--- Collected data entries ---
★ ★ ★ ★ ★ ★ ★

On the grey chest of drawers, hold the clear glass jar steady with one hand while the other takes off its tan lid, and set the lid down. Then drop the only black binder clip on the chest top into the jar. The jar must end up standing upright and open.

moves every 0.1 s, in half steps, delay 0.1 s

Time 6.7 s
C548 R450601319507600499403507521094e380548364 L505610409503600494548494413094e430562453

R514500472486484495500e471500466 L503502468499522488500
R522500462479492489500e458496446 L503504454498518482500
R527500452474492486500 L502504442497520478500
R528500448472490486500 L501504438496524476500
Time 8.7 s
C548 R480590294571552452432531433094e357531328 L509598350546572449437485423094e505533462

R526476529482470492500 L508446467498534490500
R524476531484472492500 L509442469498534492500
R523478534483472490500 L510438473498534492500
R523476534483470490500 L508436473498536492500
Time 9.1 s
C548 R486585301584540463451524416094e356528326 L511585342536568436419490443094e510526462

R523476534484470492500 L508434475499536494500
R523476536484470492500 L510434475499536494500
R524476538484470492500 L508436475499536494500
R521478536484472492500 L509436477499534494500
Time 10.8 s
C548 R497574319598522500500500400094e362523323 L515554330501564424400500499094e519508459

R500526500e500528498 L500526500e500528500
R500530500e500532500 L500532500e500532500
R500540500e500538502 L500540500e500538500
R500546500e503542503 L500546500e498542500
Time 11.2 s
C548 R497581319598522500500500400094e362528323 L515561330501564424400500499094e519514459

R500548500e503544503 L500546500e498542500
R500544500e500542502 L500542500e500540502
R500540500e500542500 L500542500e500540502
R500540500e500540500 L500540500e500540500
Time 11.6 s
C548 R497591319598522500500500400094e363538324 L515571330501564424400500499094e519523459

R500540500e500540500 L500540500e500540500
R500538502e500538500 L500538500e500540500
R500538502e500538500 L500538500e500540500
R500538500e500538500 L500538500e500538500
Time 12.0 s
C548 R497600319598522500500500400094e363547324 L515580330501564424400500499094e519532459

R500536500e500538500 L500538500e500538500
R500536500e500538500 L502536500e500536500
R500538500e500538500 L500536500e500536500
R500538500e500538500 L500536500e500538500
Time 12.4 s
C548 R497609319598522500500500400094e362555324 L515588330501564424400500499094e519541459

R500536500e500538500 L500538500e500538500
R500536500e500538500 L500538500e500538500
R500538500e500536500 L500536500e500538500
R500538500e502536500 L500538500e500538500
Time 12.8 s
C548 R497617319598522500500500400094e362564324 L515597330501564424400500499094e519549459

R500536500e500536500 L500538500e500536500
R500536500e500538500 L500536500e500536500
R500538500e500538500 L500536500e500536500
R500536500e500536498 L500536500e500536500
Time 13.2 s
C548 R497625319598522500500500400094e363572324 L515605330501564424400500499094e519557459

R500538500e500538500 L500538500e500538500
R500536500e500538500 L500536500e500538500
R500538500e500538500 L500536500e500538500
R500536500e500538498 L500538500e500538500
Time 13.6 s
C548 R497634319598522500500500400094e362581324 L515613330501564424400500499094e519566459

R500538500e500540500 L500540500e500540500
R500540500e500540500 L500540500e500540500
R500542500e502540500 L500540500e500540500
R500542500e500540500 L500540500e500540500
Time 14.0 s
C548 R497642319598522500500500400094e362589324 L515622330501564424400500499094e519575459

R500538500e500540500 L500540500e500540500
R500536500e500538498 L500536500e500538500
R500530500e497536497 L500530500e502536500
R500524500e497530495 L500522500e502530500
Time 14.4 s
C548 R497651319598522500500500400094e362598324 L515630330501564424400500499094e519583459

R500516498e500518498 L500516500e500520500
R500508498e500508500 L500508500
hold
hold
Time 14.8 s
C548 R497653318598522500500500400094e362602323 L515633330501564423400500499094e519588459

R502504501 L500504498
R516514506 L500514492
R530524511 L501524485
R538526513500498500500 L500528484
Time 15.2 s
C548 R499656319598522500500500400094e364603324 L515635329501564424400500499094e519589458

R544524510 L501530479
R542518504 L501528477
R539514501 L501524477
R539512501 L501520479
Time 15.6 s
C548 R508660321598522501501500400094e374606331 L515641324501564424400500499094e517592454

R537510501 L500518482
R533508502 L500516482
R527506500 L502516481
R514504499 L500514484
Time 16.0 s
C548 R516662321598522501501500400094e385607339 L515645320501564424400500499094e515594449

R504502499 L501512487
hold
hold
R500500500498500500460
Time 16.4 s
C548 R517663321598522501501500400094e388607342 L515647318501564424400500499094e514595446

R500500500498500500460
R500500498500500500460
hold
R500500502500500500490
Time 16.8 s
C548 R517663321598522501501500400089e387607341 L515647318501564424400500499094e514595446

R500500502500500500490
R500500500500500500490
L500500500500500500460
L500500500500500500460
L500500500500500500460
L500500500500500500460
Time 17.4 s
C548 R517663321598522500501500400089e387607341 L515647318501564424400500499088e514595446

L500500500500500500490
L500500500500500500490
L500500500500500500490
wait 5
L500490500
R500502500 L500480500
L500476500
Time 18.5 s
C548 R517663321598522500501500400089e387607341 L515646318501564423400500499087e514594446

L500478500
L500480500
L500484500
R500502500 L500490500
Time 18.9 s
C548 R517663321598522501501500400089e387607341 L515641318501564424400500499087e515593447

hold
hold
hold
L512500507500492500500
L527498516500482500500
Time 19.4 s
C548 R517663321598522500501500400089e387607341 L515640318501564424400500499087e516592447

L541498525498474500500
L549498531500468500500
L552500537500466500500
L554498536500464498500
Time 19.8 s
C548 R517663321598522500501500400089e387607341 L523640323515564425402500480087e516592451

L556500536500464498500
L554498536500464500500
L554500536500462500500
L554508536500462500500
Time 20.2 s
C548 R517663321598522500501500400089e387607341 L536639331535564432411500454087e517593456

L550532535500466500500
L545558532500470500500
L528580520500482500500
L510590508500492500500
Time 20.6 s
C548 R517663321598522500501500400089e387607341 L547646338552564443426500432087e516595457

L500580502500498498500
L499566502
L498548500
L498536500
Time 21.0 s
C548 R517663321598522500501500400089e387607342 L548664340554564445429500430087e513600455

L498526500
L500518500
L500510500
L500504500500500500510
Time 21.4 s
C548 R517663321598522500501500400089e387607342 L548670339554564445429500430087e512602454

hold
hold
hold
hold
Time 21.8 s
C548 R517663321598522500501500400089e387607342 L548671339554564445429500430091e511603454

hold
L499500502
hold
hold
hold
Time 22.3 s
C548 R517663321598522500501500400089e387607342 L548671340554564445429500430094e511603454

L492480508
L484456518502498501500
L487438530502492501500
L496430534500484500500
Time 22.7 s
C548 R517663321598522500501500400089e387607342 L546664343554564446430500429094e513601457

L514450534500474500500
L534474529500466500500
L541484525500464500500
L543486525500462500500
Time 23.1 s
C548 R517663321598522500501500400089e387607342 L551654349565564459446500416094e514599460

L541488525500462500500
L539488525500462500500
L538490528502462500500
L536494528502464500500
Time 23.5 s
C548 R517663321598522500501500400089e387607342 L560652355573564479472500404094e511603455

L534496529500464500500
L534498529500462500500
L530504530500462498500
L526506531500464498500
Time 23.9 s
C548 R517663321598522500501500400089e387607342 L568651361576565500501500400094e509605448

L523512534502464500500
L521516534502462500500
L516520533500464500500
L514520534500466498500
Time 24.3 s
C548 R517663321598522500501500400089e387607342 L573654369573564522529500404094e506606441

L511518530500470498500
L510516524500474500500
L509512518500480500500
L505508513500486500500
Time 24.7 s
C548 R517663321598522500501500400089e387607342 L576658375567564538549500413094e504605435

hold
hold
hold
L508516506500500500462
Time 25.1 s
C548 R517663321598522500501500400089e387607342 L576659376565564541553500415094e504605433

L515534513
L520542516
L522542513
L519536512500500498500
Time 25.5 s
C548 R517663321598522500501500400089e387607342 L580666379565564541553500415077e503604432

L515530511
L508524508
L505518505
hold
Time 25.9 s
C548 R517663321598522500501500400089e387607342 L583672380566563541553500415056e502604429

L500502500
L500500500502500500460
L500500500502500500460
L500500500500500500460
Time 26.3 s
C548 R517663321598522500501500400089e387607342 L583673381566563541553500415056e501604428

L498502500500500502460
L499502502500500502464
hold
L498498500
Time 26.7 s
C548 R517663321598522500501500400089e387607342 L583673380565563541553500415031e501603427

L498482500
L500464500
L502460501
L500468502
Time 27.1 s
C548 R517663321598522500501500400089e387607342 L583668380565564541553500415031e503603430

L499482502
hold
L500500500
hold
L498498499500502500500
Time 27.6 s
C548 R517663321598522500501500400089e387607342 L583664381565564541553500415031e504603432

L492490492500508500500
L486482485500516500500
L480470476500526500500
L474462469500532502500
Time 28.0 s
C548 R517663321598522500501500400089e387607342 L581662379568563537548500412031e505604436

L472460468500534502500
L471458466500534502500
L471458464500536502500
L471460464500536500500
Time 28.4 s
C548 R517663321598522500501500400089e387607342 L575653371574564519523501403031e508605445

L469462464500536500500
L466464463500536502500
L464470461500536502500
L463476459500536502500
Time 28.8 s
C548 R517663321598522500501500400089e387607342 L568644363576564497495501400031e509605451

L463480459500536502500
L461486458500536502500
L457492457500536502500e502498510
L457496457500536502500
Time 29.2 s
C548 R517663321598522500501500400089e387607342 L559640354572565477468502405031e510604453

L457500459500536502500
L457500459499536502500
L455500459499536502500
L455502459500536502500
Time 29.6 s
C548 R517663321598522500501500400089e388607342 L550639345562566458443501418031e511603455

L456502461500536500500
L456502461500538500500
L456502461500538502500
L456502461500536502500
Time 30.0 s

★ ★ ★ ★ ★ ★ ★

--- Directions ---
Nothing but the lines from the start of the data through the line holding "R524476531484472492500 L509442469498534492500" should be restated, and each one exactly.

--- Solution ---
On the grey chest of drawers, hold the clear glass jar steady with one hand while the other takes off its tan lid, and set the lid down. Then drop the only black binder clip on the chest top into the jar. The jar must end up standing upright and open.

moves every 0.1 s, in half steps, delay 0.1 s

Time 6.7 s
C548 R450601319507600499403507521094e380548364 L505610409503600494548494413094e430562453

R514500472486484495500e471500466 L503502468499522488500
R522500462479492489500e458496446 L503504454498518482500
R527500452474492486500 L502504442497520478500
R528500448472490486500 L501504438496524476500
Time 8.7 s
C548 R480590294571552452432531433094e357531328 L509598350546572449437485423094e505533462

R526476529482470492500 L508446467498534490500
R524476531484472492500 L509442469498534492500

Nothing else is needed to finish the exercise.